Proper foot care is vital to overall health, particularly for those with diabetes. Up to 25% of people with diabetes will develop a foot complication in their lifetime, making them a major cause of morbidity, mortality, and increased healthcare costs. A comprehensive foot exam is one of the best ways to prevent, identify, and treat small problems before they become large complications. You should see your healthcare provider annually, or more frequently if you are considered high-risk, for a comprehensive foot exam.
Your foot exam will consist of three major components:
- health history
- physical examination
- special testing
Your foot exam may take place on its own, or as a part of a larger, overall health checkup, like an annual physical. Below is a thorough explanation of each component, with key elements to discuss with your healthcare provider.
Overall Health History
The first part of your comprehensive foot exam will be a discussion of your overall health, including diabetes management and any general concerns or complications. Your healthcare provider may inquire about your activity level, diet, and lifestyle, as it relates to your overall and foot health. Be sure to bring up any concerns you may have or changes you have noticed in your feet during this segment.
Your healthcare provider will ask a variety of questions such as:
- Have you had any pain or discomfort?
- Do you have any numbness or tingling?
- Have you ever had a cut or blister that was slow to heal?
- How are you managing your diabetes? What was your last A1C?
Be sure to be honest and open about any changes or concerns you have. There is no concern too small to discuss at your annual foot exam.
Physical Examination of Feet and Legs
Next, your healthcare provider will examine your feet, without shoes or socks. Generally, this hands-on assessment will include an overall inspection of your feet, including the skin, nails, joint ranges of motion, and foot function. Your healthcare provider may move your feet around, ask you to perform simple movements, watch you walk, or observe your feet and legs from different perspectives. If you are seeing a foot specialist for your foot exam, they may also examine your shoes and observe you walking and standing.
The observations noted during the physical exam will help your healthcare provider determine your risk of complications and make recommendations on steps to prevent or treat any issues that arise.
If you have noticed a change in the way your feet feel, move or function, be sure to mention it to your healthcare provider during your assessment.
The final component of a foot exam usually incorporates special tools or testing protocols to check the neurological (nerve) and vascular (blood flow) states of your feet and legs. Over time, Diabetes can have a significant impact on the function of both your nerves and blood vessels, making it imperative to incorporate this component into your regular foot exam.
Neurological (nerve) testing can be performed using a monofilament, tuning fork or other tools to test your sensation. The monofilament is the most common, as it is also the most reliable. A monofilament is a short, thin plastic filament that is pressed against your skin to assess sensation.
Before commencing the test, your healthcare provider will have you remove your shoes and socks and position your feet so the soles are facing them. They may demonstrate how the monofilament works on your hand or wrist so that you know the sensation you are being asked to identify. You will then be asked to relax, avert your eyes and identify where on your foot you are feeling the monofilament. Your healthcare provider will assess several sites on each foot, recording how many sites are correctly detected.
A tuning fork, cotton wool or other tools may also be used as an alternative means of testing sensation. Any impairments noted during this assessment will help to formulate your treatment plan, as well as to decide how often you should have an assessment.

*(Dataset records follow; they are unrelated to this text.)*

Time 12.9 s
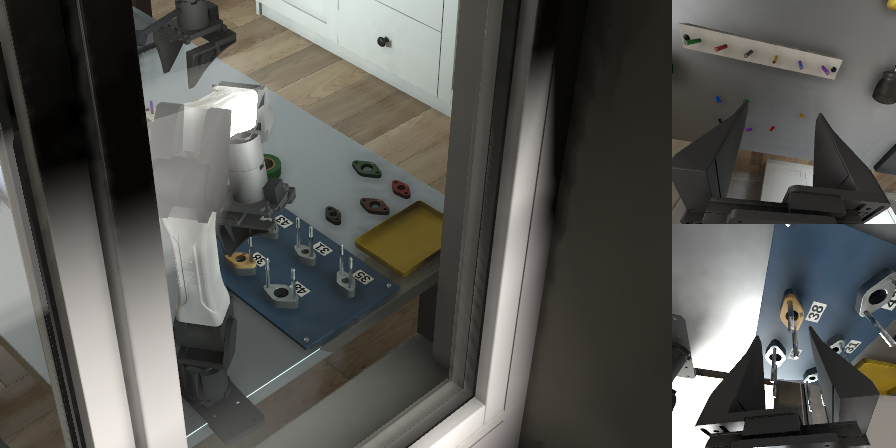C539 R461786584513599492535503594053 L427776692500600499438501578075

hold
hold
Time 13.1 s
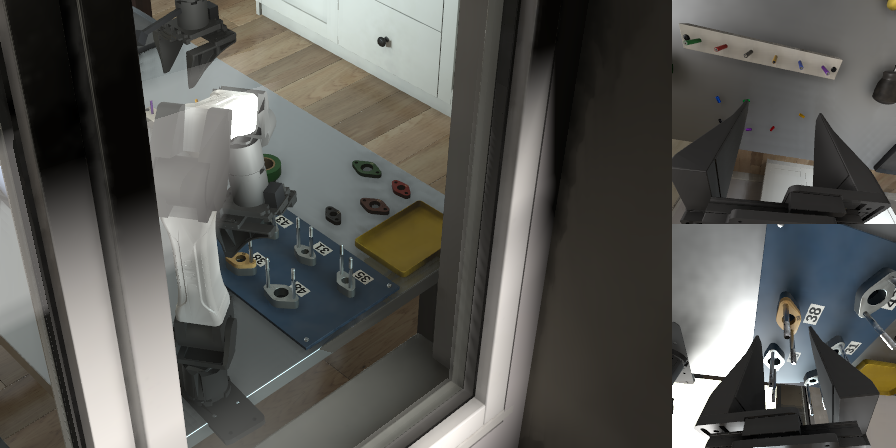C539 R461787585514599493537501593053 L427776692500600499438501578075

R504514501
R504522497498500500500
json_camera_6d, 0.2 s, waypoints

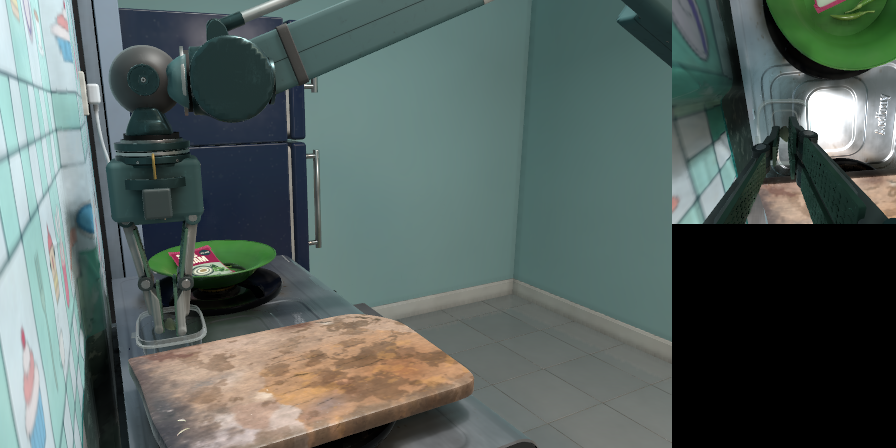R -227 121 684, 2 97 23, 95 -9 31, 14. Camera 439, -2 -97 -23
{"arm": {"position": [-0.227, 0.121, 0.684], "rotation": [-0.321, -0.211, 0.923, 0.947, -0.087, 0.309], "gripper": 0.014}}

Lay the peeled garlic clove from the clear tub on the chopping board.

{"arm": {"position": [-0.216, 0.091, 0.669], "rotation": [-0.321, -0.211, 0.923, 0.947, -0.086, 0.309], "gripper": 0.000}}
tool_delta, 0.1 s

Vascular (blood flow) assessment is another essential component of special testing during your annual foot exam. A combination of visual and hands-on techniques will be utilized to assess both the arterial (blood flow in) and venous (blood flow out) status of your feet.
Visual Assessment of Feet and Legs
You can also expect a visual assessment of your feet and lower legs during your annual foot exam. This will include looking for changes in veins, skin, swelling, hair growth, and nail condition. Changes in any of these areas can be an indication of a vascular problem. Your healthcare provider may also ask if your feet feel unusually hot or cold, or if you experience any swelling.
Analysis of Pedal Pulses and Capillary Refill
Pedal pulses and capillary refill are two key indicators of vascular health in the feet and lower legs. Your healthcare provider will check your pedal pulses on both the top of your foot and behind the inside of your ankle. They will also check your capillary refill. This is performed by gently squeezing or pressing on a toe until the skin is blanched (turns white). The toe is then released, and your healthcare provider will count the number of seconds it takes to turn pink once again.
How Often Should I Have a Foot Exam?
The frequency of a foot exam is generally determined by the level of risk. For people with low risk, an annual foot exam is typically sufficient. For those with a moderate risk, an assessment every 3-6 months may be recommended. For those with a history of foot complications, or a higher risk of developing a complication, having a foot exam every 1-3 months is usually recommended to closely monitor any changes and prevent complications as best as possible.
Who Do I See for a Foot Exam?
Your family doctor, nurse practitioner, diabetes care team, or foot specialist can perform your foot exam on a schedule that suits your needs. They will also be able to inform you, based on the findings on your foot exam, on how to best care for your feet, what preventative measures to take, and when you should return for follow up.